I started this blog to share our journey with our son Mikael who has autism. This post means I am baring my soul and opening up a wound that is healing a little more each day. I know that you have probably heard so much about autism and have read countless blogs on autism. It is true, every journey is different because every child is different. No two children are the same whether they are considered “normal” or having autism. I put the word normal in parentheses because I feel as though when they are comparing a child with autism to another child they always put an emphasis on how “normal” the other child is.
Anyways…these are my thoughts, our journey, my blood, sweat, and tears…literally.
Mikael was diagnosed on October 6, 2011. I was at the doctor’s office with our son who at the time was a little over 3. My husband had to work. My earth was rocked to it’s core. I felt as though I had lost something so near and dear to me. I had…I most definitely had. I lost the dreams that I had for our son…we lost the dreams we had for our son. Nothing changed but at the same time everything changed. Our future was now a toss up, our son’s future was now a toss up. I cried and I was in a daze for awhile. I had to tell my husband that night. I told him through text…how heroic of me right. He had known that this appointment was different that we would finally be able to put our questions to rest. We had been flip flopping for a few months if we should have a neuro developmental evaluation done. We finally decided it was time.

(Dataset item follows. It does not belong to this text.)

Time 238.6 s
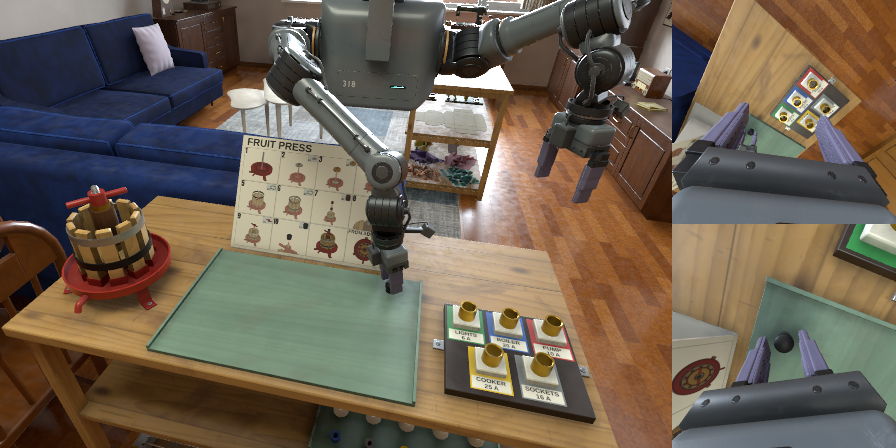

The day is as vivid as the day my mother died. I know it is. because it is the moment that our life changed but we didn’t know what the change meant. I asked the doctor what will change and she simply told me “Nothing, at this point in time there is nothing different to be done”. He was enrolled in developmental preschool, occupational therapy, speech therapy etc.
We wanted answers. I so desperately wanted to know what this diagnoses meant for my little boy. There are no real answers as to what causes autism. Frankly, over the past year or so I am tired of hearing all the “possible causes”. All I know is that he has autism and we love him and we are doing everything we can.
He is an amazing little boy. He has come so far from where we were on October 6th. It hasn’t been easy. I have had meltdowns with my son. I have had to lock myself in my room during my son’s meltdowns so that I can breathe and figure out what the hell I am going to do next. I have cried at night wondering how things will be tomorrow or how things will be 10 years from now. My husband has cried and wondered the exact same things.
We had to let go of the dreams we had for him. We have to and are creating new dreams and taking it one day at a time instead of worrying about the unknown future. Mikael has become our greatest teacher…
We are sure of a few things:
We love him unconditionally with or without the autism diagnosis.
We are and will do everything we can to help him be successful.
He has autism and we don’t know what caused it and we are tired of hearing about all the “possible causes”.
Some days are hell and some days are a dream. However, whose life doesn’t have ups or downs?
Some of the things we do to help him may not make sense to the rest of the world. But they make sense to him and us.
That’s all for tonight. Little man is currently gathering his books and bear to be read to and fall asleep…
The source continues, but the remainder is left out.